Media (378)

Two Documentaries


(Door Hugo Kijne te Hoboken USA)

This week I watched two magnificent documentaries, ‘Fighting ISIS,’ produced by VICE, and ‘The Diplomat,’ about the life of Richard Holbrook, directed by his son David.  In ‘Fighting ISIS’ Ben Anderson provides a look into the three fronts in the fight against ISIS in Iraq, the one in the east manned by the Kurds, the one in the south manned by the Iraqi army and Shiite militias, and the one in the west manned by Sunni tribes.   Anderson’s film is a highlight of both very dangerous and very illuminating journalism.  He shows how, apart from the air campaign against ISIS, US operations in Iraq only benefit the Iraqi army and the Shiite militias, both controlled by Iran, respectively indirectly and directly.  The images of Kurdish fighters trying to hold their border against ISIS without adequate weaponry and effective US support are already disturbing, but really heart-breaking are the images of Sunni fighters in the Anbar province, parading in desert fatigues and doing their target practice with only six antiquated guns for sixty men, which means that they would inevitably be slaughtered if they got into a military confrontation with ISIS.

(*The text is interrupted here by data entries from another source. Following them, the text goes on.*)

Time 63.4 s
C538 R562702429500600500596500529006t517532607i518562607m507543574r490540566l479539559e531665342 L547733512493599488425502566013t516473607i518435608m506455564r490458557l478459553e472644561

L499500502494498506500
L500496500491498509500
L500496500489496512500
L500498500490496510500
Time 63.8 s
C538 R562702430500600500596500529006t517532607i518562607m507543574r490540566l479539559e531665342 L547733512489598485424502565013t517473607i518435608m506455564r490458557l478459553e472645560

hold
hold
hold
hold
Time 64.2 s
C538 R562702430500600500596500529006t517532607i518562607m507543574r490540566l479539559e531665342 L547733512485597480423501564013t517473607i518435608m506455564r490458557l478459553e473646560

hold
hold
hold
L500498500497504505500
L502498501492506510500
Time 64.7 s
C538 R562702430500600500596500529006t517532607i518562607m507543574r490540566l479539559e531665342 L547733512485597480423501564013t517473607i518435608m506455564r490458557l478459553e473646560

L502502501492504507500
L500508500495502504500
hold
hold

      It is not really astounding that these Sunnis are still willing to defend their territory against ISIS, considering that they are defending their way of life, and it is even less astounding that they feel betrayed by both the Iraqi government and the US, which funnels all its military support through the Iraqi army and therefore is in a factual alliance with Iran, at least on the Iraqi side of the fight with ISIS.  In ‘The Diplomat’ David Holbrook covers his father’s whole career, from his first assignment in Vietnam before America got drawn into a war there, through the war between Croatia and Serbia and the Kosovo conflict, to his last assignment as the State Department’s special envoy for Pakistan and Afghanistan.  The last part of the documentary tells the story of the failed US handling of the war in Afghanistan, from the George W. Bush administration’s fatal decisions in the beginning of that war that allowed the Taliban to re-establish control over large parts of the country, to the Obama administration’s decision to send in thirty thousand troops in an attempt to undo the earlier damage.

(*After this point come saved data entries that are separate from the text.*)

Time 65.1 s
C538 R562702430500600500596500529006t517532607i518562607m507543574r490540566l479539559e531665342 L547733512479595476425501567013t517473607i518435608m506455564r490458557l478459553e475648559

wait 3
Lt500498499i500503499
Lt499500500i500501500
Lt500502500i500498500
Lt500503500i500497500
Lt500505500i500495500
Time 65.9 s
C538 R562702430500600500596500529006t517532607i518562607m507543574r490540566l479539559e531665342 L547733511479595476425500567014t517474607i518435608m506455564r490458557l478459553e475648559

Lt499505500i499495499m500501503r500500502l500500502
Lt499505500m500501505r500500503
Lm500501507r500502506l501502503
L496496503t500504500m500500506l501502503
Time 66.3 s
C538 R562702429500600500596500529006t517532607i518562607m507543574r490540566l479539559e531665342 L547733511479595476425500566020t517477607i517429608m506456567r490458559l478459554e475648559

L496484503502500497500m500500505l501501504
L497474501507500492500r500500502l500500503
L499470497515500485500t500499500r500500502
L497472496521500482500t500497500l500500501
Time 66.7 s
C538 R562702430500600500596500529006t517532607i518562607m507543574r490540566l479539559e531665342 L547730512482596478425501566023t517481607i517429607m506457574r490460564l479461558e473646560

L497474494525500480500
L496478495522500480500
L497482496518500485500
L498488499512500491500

      Taken together, the two documentaries tell a tale that’s critical of Barack Obama’s current efforts to fight both ISIS and the Taliban.  At the time of the surge, Holbrook warned the White House that American troops would be stretched too thin and might often be exposed to overwhelming force, and that’s exactly what happened in Afghanistan.   Unfortunately Obama preferred to listen to General Petraeus’s predictions rather than Holbrook, who had seen a similar drama unfolding in Vietnam.
      Worrysome is that the White House apparently took complete control over foreign policy and effectively shut out Holbrook, and to a lesser extent Secretary of State Hillary Clinton, to the point of even prohibiting that any reference to Vietnam be made.  It makes you wonder if Obama is now just trying to buy time and prevent things from getting worse before the end of his presidency.
      In the last debate of the Democratic candidates Hillary Clinton did not show clear signs of grasping these problems, and Bernie Sanders is still daydreaming about the Saudis fighting ISIS with US and Russian support.  They should both go see those documentaries as soon as possible.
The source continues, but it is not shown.